Recent events like Qatar Airway’s Doha-Phnom Penh flights, which launched earlier this month, have been expected to fuel investments from the Middle East. Last September, the ministry of commerce also forecast that the region would soon be the main export market for Cambodia’s milled rice.

But a representative from Cambodia’s central bank said that Islamic banking services are not the central bank’s priority for now. Such services follow Islamic principles, and bar people from earning interest on loans or from investing in areas involving alcohol, gambling, and pork.

“There is currently no regulatory framework [to allow banks here to start Islamic banking services],” said Nguon Sokha, director-general of the National Bank of Cambodia (NBC). The Financial Sector Development Strategy for 2011-2020 also makes no mention of establishing a framework, she added.
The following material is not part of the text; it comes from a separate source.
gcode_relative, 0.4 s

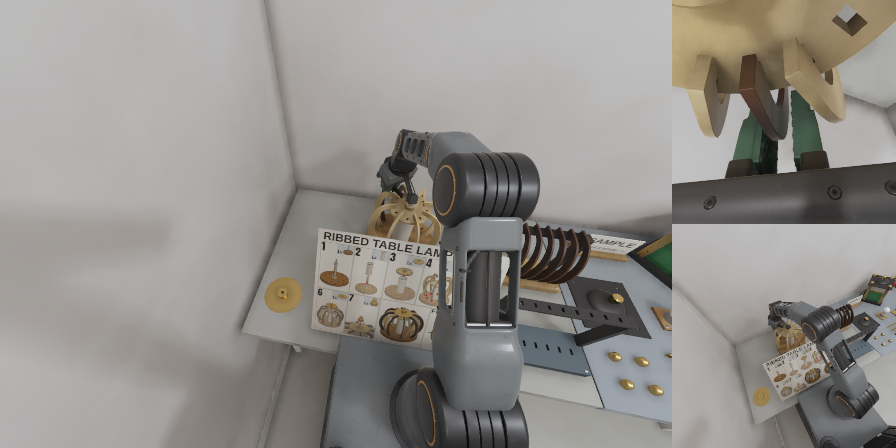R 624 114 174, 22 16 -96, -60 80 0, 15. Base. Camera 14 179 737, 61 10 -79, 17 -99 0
But the central bank’s strategy can change “according to circumstances”, although it has to first ensure that the services would not negatively affect traditional commercial banking here. Banks here have also not requested to launch such services, she said.

Secretary-general of the Islamic Council for Development of Cambodia, Sles Nazy, said the absence of Islamic banking services could be “one of the obstacles that slow down investment from the Middle East”.

“Maybe the market in Cambodia for Muslims is too small” to attract investments into Islamic banking, he said. Cambodia has about 300,000 Muslims, or about two per cent of the population.

As a result, Middle Eastern investors entering the local market may choose to rely on their own capital, which may come from countries with Islamic banking, such as Thailand, he added.

A top-level banking official here, who declined to be named, said local banks would lose out if that happens.

But while having an Islamic banking system “will help”, he feels Cambodia has no urgent need for it. Many investors with overseas dealings are flexible about the banking systems they use because not every country offers Islamic banking, he said.

“It is not as simple as just introducing any product. The central bank has to be clear about what it is all about.”

For example, some countries require banks to operate Islamic services as a separate subsidiary, so that loans, which have to originate from Islamic deposits, can be made more systematically, but other countries do not, he said.

The NBC “has not really thought about” such issues, he added.